= A Phoenix Too Frequent =

1946 stage play by Christopher Fry

Cover design by Ronald Searle for 1959 edition of the published play

A Phoenix Too Frequent is a one-act stage comedy in blank verse by Christopher Fry, originally produced at the Mercury Theatre, London in 1946. It has been adapted for television numerous times, in Britain and other countries, but has been less frequently revived in the theatre.

The play depicts a grieving widow in Ancient Greece gradually finding the attractions of a young soldier outweighing her determination to join her husband in the underworld.
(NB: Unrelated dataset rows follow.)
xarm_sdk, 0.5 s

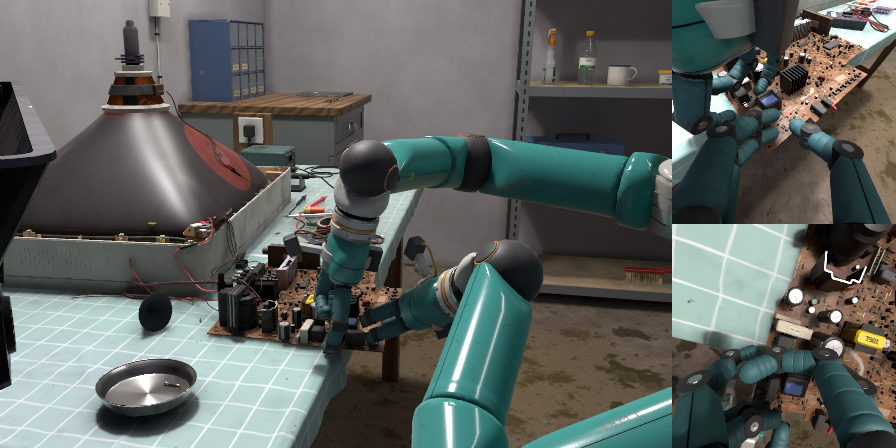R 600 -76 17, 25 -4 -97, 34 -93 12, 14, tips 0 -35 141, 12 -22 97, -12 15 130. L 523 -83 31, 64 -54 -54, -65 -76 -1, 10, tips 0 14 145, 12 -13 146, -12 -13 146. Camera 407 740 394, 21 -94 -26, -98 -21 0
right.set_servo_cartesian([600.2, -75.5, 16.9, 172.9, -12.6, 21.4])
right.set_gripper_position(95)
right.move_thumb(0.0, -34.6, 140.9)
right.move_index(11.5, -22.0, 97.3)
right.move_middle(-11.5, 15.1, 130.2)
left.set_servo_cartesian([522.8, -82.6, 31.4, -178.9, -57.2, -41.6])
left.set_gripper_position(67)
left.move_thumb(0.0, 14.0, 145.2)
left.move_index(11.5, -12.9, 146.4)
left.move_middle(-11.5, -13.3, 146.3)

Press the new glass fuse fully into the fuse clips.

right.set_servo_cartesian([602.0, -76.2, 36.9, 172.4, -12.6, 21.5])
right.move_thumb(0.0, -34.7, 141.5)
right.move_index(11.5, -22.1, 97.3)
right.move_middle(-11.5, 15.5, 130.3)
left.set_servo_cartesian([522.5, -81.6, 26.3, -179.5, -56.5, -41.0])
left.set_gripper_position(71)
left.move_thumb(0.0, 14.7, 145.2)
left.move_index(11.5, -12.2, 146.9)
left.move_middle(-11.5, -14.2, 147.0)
==Background and first production==
The Mercury Theatre, in Notting Hill Gate, London, was opened by Ashley Dukes in 1933. Part of its brief was to present new, experimental drama, and before the Second World War plays by T. S. Eliot, W. H. Auden, Christopher Isherwood and others were presented there. After the war the Mercury continued to present new plays. In April 1946 the theatre staged a double bill, comprising the first British performance of The Resurrection by W. B. Yeats and the world premiere of Fry's A Phoenix Too Frequent. Both works have small casts: four performers in the first and three in the second.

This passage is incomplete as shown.